Pushing the limits of first-principles electron-phonon calculations: from photoemission kinks to band gaps

The electron-phonon interaction is key to some of the most intriguing and technologically important phenomena in condensed matter physics, ranging from superconductivity to charge density waves, electrical resistivity, and thermoelectricity. Starting from the late nineties first-principles calculations of electron-phonon interactions in metals have become increasingly popular, mainly in connection with the study of conventional superconductors and with the interpretation of angle-resolved photoemission experiments.

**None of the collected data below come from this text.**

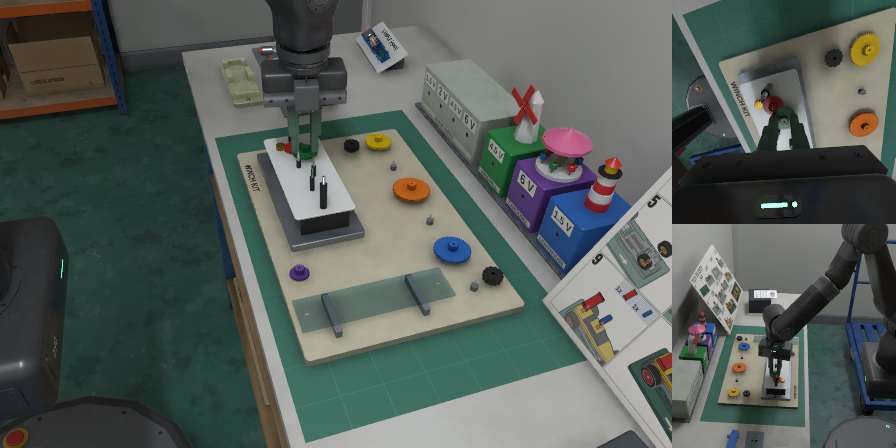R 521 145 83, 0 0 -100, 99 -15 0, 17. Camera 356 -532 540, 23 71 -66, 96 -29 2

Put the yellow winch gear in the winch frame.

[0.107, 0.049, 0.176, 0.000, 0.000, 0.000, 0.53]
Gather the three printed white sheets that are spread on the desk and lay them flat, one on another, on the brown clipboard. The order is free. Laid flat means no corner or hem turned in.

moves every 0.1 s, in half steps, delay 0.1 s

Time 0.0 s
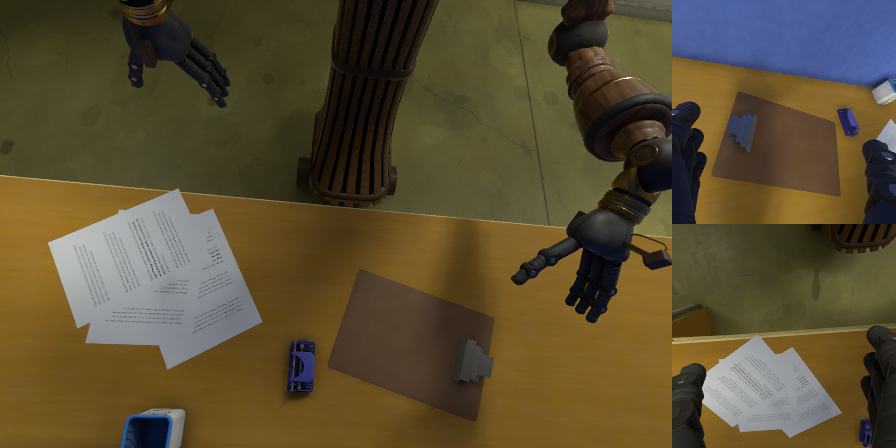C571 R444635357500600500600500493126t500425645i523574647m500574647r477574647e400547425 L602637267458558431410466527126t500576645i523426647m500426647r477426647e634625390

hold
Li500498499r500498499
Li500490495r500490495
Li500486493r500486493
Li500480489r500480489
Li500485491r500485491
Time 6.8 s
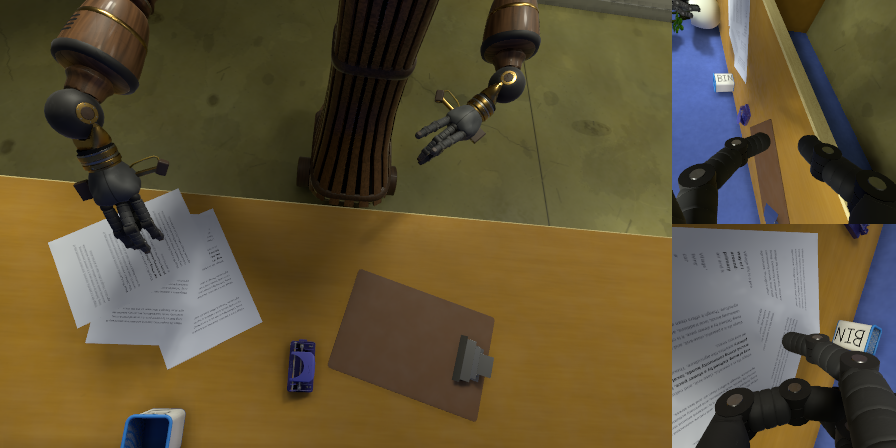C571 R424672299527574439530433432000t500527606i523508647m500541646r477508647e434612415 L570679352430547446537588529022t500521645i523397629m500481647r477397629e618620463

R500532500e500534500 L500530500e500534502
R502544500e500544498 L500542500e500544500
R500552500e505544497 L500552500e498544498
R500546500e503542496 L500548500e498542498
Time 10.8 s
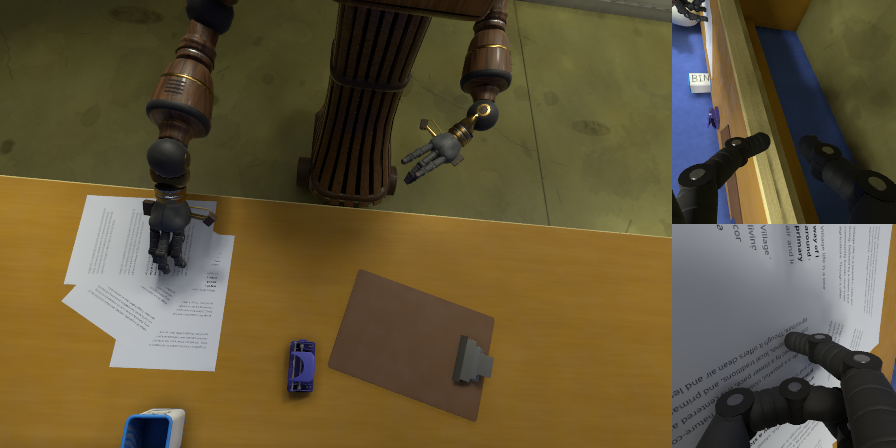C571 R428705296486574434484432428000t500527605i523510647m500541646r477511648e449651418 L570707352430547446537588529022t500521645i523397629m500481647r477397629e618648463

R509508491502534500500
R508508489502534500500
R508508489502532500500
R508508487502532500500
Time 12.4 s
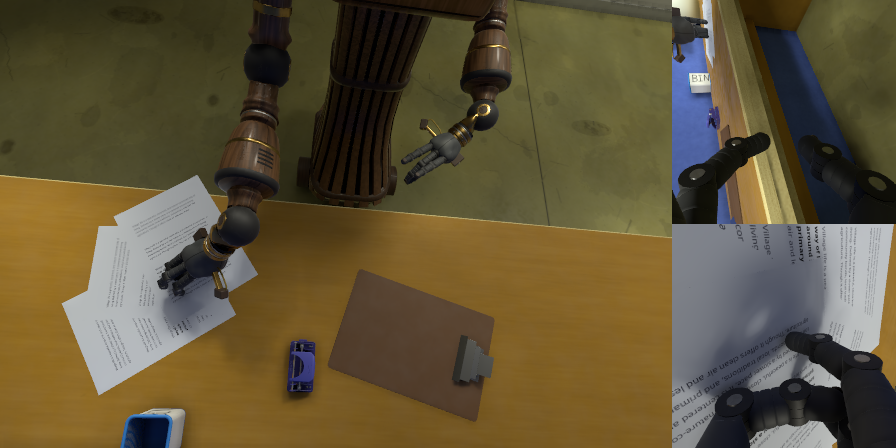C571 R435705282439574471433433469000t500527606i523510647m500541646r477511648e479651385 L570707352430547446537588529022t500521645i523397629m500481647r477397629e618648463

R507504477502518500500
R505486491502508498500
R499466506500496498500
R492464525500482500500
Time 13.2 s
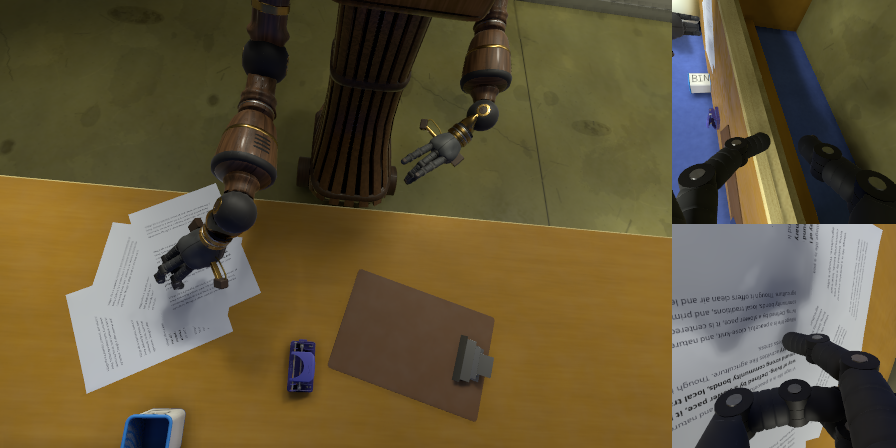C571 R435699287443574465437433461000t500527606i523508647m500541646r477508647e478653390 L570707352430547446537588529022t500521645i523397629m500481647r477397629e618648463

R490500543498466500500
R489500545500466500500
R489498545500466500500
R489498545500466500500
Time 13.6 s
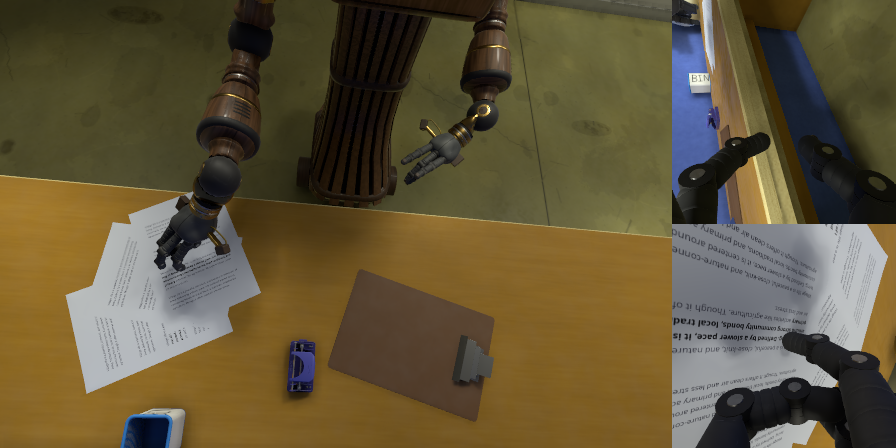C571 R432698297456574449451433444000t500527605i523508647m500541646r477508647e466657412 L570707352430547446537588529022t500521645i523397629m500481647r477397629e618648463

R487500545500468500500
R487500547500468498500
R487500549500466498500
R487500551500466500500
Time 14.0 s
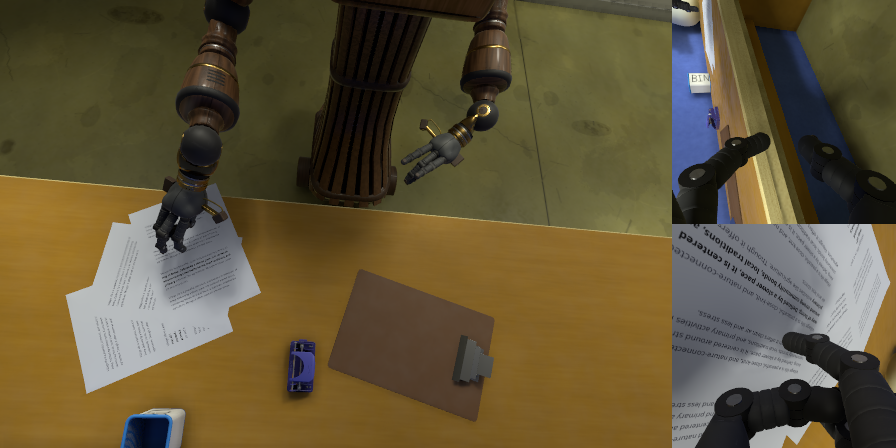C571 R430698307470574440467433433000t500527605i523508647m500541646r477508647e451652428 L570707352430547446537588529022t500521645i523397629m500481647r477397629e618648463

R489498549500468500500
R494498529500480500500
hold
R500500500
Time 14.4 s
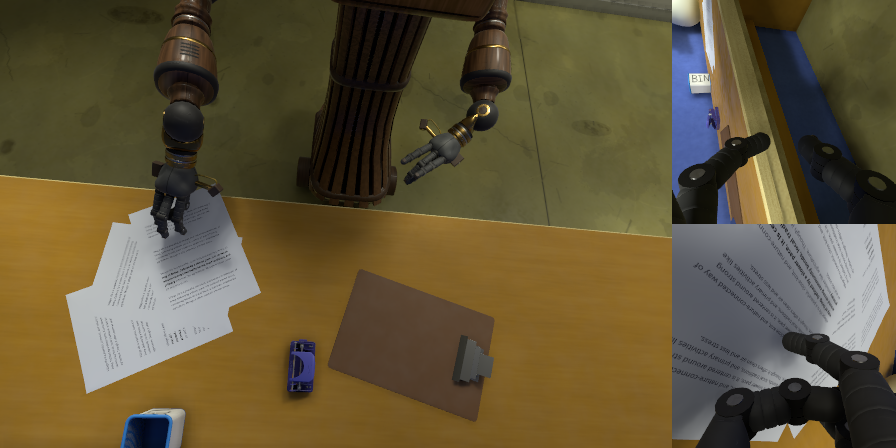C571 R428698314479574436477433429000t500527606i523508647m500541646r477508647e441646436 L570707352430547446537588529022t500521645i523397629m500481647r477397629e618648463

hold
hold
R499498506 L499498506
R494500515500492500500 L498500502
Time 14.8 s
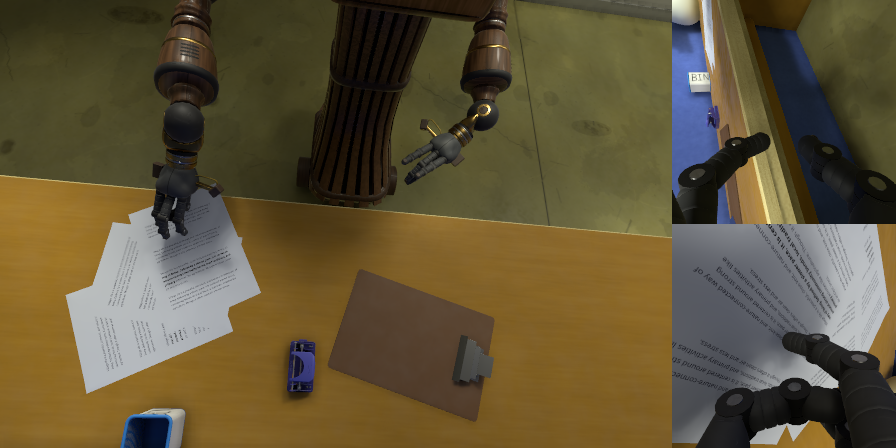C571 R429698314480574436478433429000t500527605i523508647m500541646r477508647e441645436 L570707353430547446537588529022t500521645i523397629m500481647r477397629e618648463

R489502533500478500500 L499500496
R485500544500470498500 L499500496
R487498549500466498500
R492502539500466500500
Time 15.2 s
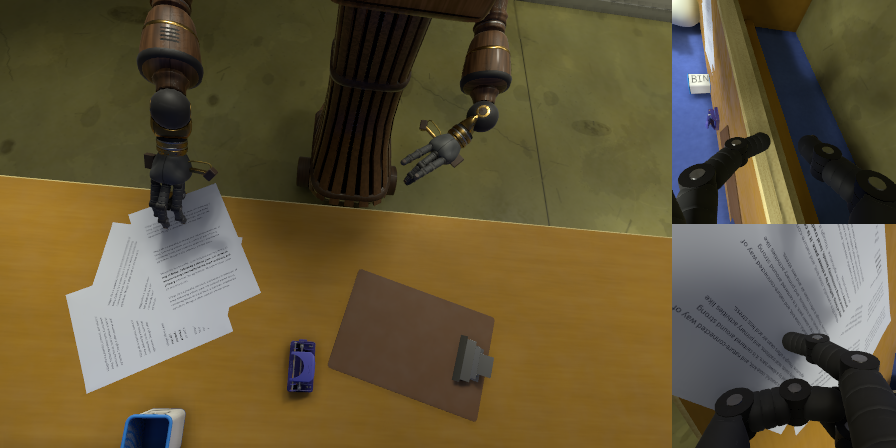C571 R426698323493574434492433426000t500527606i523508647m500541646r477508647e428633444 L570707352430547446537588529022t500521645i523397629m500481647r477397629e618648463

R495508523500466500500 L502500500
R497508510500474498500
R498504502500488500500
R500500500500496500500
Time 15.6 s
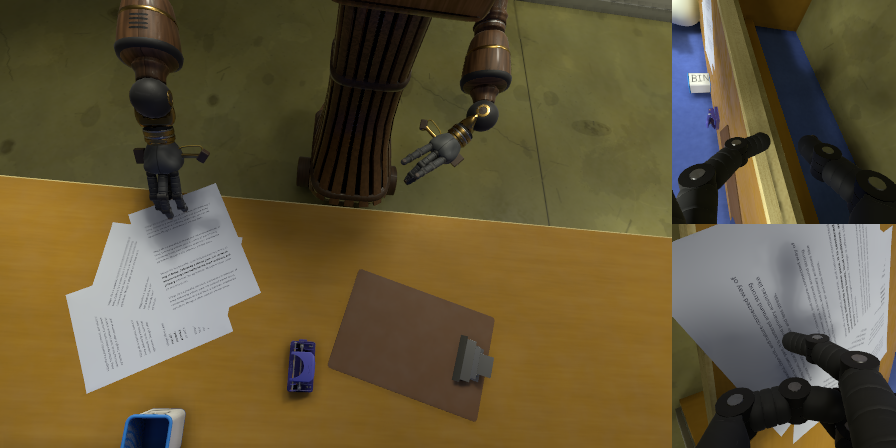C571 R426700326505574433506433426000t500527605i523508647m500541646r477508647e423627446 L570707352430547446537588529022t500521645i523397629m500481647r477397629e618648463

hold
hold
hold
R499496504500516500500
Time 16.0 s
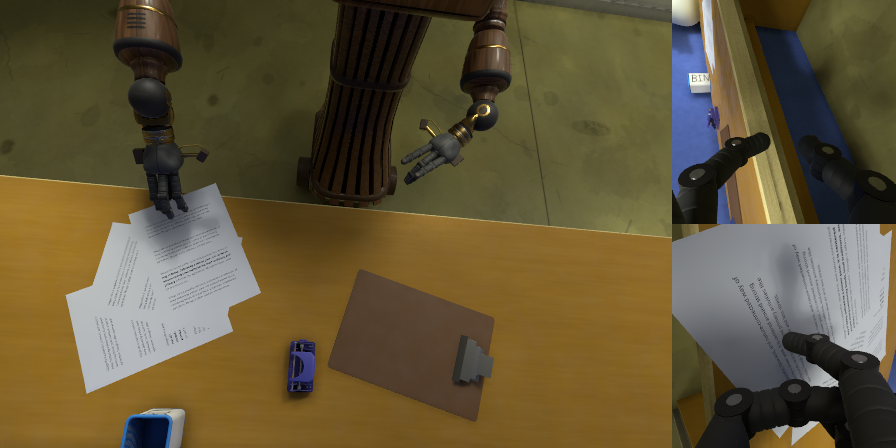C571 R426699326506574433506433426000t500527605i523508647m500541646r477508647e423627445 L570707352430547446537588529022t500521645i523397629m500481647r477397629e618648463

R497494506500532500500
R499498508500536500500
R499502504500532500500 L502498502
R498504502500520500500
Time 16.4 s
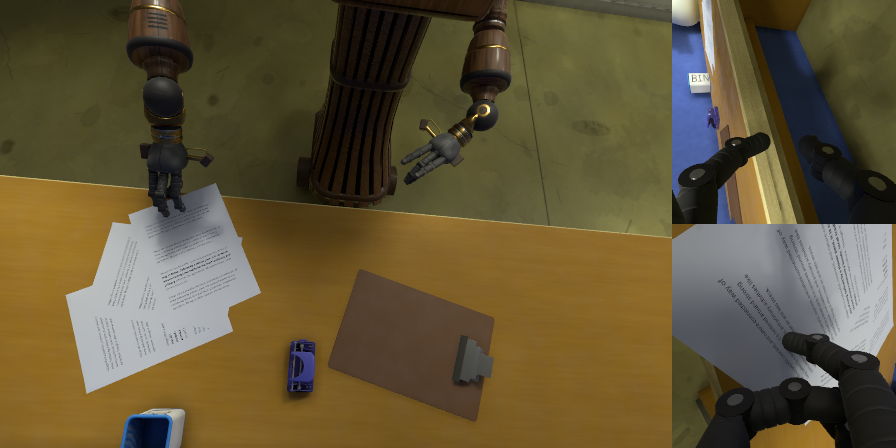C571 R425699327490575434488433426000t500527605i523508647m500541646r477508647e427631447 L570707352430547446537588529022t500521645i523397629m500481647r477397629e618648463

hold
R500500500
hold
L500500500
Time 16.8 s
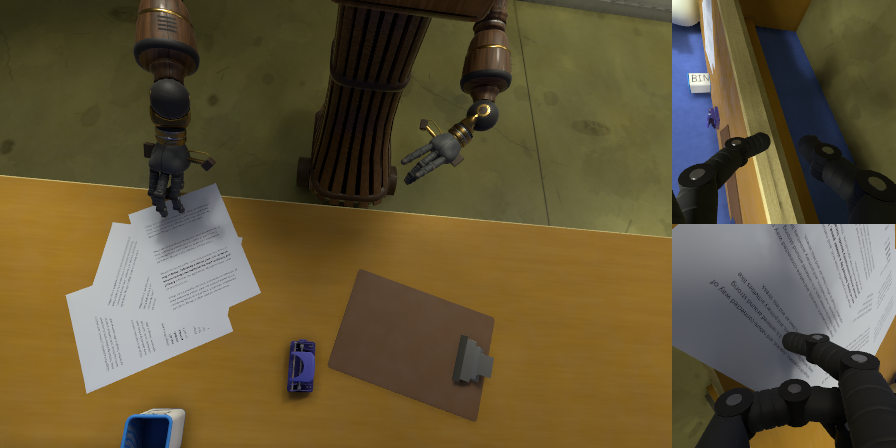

In contrast, progress on first-principles calculations of electron-phonon interactions in insulators has been comparatively slower. This delay is arguably due to the conventional wisdom that the signatures of electron-phonon interactions in semiconductor band structures are so small that they fall within the error bar of the most accurate electronic structure calculations. In order to fill this gap we developed, within the context of state-of-the-art density-functional techniques, a theory proposed by Allen and Heine for calculating the temperature dependence of band gaps in semiconductors [P. B. Allen, V. Heine, J. Phys. C: Solid State Phys. 69, 2305 (1976)]. This methodology allows us to calculate both the temperature dependence of the quasiparticle energies and the renormalization due to zero-point quantum fluctuations. In order to demonstrate this technique an application to the intriguing case of diamond will be discussed [F. Giustino, S. G. Louie, M. L. Cohen, Phys. Rev. Lett. 105, 265501 (2010)]. In this case the calculated temperature dependence of the direct band gap agrees well with spectroscopic ellipsometry data, and the renormalization due to the electron-phonon interaction is found to be spectacularly large ($>$0.6 eV). This unexpected finding might be only the tip of the iceberg in a research area which remains largely unexplored and which, from a first glimpse, appears rich of surprises.